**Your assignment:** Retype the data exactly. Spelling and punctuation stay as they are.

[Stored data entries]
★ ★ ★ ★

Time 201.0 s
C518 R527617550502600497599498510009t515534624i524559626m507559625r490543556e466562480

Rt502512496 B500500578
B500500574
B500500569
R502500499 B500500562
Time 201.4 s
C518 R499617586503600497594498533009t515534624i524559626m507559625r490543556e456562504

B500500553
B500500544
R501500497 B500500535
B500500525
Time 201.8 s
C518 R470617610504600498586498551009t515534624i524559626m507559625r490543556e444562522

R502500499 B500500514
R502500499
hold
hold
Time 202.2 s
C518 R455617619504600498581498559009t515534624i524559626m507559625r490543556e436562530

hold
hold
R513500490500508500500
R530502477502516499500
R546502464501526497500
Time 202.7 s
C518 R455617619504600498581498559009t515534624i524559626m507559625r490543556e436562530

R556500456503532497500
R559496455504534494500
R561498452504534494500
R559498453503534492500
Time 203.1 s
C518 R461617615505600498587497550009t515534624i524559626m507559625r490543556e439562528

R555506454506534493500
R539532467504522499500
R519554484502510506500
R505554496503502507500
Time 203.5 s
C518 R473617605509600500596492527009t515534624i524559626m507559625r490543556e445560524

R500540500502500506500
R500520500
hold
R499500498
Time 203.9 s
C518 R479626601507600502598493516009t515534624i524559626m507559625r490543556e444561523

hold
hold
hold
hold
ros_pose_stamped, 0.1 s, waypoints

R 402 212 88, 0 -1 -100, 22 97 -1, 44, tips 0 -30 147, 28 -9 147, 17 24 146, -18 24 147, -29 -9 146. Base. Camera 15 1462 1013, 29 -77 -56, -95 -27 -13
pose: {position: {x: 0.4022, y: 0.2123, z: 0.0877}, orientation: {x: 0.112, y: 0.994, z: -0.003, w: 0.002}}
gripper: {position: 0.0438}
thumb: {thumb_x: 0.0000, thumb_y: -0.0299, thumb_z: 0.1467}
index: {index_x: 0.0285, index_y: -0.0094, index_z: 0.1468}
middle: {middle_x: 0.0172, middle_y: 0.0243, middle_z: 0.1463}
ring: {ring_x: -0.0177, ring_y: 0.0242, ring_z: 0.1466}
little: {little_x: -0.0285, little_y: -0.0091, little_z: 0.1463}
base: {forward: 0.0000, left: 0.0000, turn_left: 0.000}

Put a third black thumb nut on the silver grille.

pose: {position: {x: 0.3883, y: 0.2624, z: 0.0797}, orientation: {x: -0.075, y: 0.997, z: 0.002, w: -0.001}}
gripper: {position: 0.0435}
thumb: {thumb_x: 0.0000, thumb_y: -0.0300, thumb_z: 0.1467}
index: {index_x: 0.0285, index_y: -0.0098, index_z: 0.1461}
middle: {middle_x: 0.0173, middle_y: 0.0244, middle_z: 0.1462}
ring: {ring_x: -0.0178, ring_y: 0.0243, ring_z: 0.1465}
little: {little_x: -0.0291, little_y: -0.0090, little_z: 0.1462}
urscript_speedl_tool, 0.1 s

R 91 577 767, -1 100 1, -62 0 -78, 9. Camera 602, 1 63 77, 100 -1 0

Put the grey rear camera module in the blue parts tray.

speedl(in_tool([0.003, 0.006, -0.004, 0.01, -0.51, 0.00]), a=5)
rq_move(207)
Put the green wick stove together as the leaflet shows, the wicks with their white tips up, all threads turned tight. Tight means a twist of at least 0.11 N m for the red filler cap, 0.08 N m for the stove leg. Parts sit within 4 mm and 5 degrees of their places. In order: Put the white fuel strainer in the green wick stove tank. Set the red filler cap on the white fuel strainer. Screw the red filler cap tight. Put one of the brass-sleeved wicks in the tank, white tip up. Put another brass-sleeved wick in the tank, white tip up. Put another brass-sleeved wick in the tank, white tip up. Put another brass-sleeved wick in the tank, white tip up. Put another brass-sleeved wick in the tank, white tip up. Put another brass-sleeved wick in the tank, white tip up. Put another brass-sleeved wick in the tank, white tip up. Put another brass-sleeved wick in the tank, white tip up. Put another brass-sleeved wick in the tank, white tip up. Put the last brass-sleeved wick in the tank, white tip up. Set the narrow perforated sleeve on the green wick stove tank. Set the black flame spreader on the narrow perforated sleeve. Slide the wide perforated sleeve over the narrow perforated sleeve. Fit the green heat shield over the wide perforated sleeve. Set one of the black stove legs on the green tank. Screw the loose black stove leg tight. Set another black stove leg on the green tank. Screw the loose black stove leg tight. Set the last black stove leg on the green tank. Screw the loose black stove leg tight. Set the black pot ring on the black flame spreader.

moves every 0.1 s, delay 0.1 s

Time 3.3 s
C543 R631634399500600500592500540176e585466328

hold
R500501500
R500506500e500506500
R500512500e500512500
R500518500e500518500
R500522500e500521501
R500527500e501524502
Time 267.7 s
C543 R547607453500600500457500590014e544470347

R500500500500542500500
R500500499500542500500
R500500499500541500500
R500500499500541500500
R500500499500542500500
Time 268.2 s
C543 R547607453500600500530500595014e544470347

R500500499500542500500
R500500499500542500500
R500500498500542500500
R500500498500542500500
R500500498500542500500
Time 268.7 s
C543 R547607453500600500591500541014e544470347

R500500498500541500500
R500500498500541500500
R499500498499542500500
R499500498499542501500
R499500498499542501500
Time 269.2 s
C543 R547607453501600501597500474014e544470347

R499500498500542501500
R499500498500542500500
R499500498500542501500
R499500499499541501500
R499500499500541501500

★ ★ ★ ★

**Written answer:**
Time 201.0 s
C518 R527617550502600497599498510009t515534624i524559626m507559625r490543556e466562480

Rt502512496 B500500578
B500500574
B500500569
R502500499 B500500562
Time 201.4 s
C518 R499617586503600497594498533009t515534624i524559626m507559625r490543556e456562504

B500500553
B500500544
R501500497 B500500535
B500500525
Time 201.8 s
C518 R470617610504600498586498551009t515534624i524559626m507559625r490543556e444562522

R502500499 B500500514
R502500499
hold
hold
Time 202.2 s
C518 R455617619504600498581498559009t515534624i524559626m507559625r490543556e436562530

hold
hold
R513500490500508500500
R530502477502516499500
R546502464501526497500
Time 202.7 s
C518 R455617619504600498581498559009t515534624i524559626m507559625r490543556e436562530

R556500456503532497500
R559496455504534494500
R561498452504534494500
R559498453503534492500
Time 203.1 s
C518 R461617615505600498587497550009t515534624i524559626m507559625r490543556e439562528

R555506454506534493500
R539532467504522499500
R519554484502510506500
R505554496503502507500
Time 203.5 s
C518 R473617605509600500596492527009t515534624i524559626m507559625r490543556e445560524

R500540500502500506500
R500520500
hold
R499500498
Time 203.9 s
C518 R479626601507600502598493516009t515534624i524559626m507559625r490543556e444561523

hold
hold
hold
hold
ros_pose_stamped, 0.1 s, waypoints

R 402 212 88, 0 -1 -100, 22 97 -1, 44, tips 0 -30 147, 28 -9 147, 17 24 146, -18 24 147, -29 -9 146. Base. Camera 15 1462 1013, 29 -77 -56, -95 -27 -13
pose: {position: {x: 0.4022, y: 0.2123, z: 0.0877}, orientation: {x: 0.112, y: 0.994, z: -0.003, w: 0.002}}
gripper: {position: 0.0438}
thumb: {thumb_x: 0.0000, thumb_y: -0.0299, thumb_z: 0.1467}
index: {index_x: 0.0285, index_y: -0.0094, index_z: 0.1468}
middle: {middle_x: 0.0172, middle_y: 0.0243, middle_z: 0.1463}
ring: {ring_x: -0.0177, ring_y: 0.0242, ring_z: 0.1466}
little: {little_x: -0.0285, little_y: -0.0091, little_z: 0.1463}
base: {forward: 0.0000, left: 0.0000, turn_left: 0.000}

Put a third black thumb nut on the silver grille.

pose: {position: {x: 0.3883, y: 0.2624, z: 0.0797}, orientation: {x: -0.075, y: 0.997, z: 0.002, w: -0.001}}
gripper: {position: 0.0435}
thumb: {thumb_x: 0.0000, thumb_y: -0.0300, thumb_z: 0.1467}
index: {index_x: 0.0285, index_y: -0.0098, index_z: 0.1461}
middle: {middle_x: 0.0173, middle_y: 0.0244, middle_z: 0.1462}
ring: {ring_x: -0.0178, ring_y: 0.0243, ring_z: 0.1465}
little: {little_x: -0.0291, little_y: -0.0090, little_z: 0.1462}
urscript_speedl_tool, 0.1 s

R 91 577 767, -1 100 1, -62 0 -78, 9. Camera 602, 1 63 77, 100 -1 0

Put the grey rear camera module in the blue parts tray.

speedl(in_tool([0.003, 0.006, -0.004, 0.01, -0.51, 0.00]), a=5)
rq_move(207)
Put the green wick stove together as the leaflet shows, the wicks with their white tips up, all threads turned tight. Tight means a twist of at least 0.11 N m for the red filler cap, 0.08 N m for the stove leg. Parts sit within 4 mm and 5 degrees of their places. In order: Put the white fuel strainer in the green wick stove tank. Set the red filler cap on the white fuel strainer. Screw the red filler cap tight. Put one of the brass-sleeved wicks in the tank, white tip up. Put another brass-sleeved wick in the tank, white tip up. Put another brass-sleeved wick in the tank, white tip up. Put another brass-sleeved wick in the tank, white tip up. Put another brass-sleeved wick in the tank, white tip up. Put another brass-sleeved wick in the tank, white tip up. Put another brass-sleeved wick in the tank, white tip up. Put another brass-sleeved wick in the tank, white tip up. Put another brass-sleeved wick in the tank, white tip up. Put the last brass-sleeved wick in the tank, white tip up. Set the narrow perforated sleeve on the green wick stove tank. Set the black flame spreader on the narrow perforated sleeve. Slide the wide perforated sleeve over the narrow perforated sleeve. Fit the green heat shield over the wide perforated sleeve. Set one of the black stove legs on the green tank. Screw the loose black stove leg tight. Set another black stove leg on the green tank. Screw the loose black stove leg tight. Set the last black stove leg on the green tank. Screw the loose black stove leg tight. Set the black pot ring on the black flame spreader.

moves every 0.1 s, delay 0.1 s

Time 3.3 s
C543 R631634399500600500592500540176e585466328

hold
R500501500
R500506500e500506500
R500512500e500512500
R500518500e500518500
R500522500e500521501
R500527500e501524502
Time 267.7 s
C543 R547607453500600500457500590014e544470347

R500500500500542500500
R500500499500542500500
R500500499500541500500
R500500499500541500500
R500500499500542500500
Time 268.2 s
C543 R547607453500600500530500595014e544470347

R500500499500542500500
R500500499500542500500
R500500498500542500500
R500500498500542500500
R500500498500542500500
Time 268.7 s
C543 R547607453500600500591500541014e544470347

R500500498500541500500
R500500498500541500500
R499500498499542500500
R499500498499542501500
R499500498499542501500
Time 269.2 s
C543 R547607453501600501597500474014e544470347

R499500498500542501500
R499500498500542500500
R499500498500542501500
R499500499499541501500
R499500499500541501500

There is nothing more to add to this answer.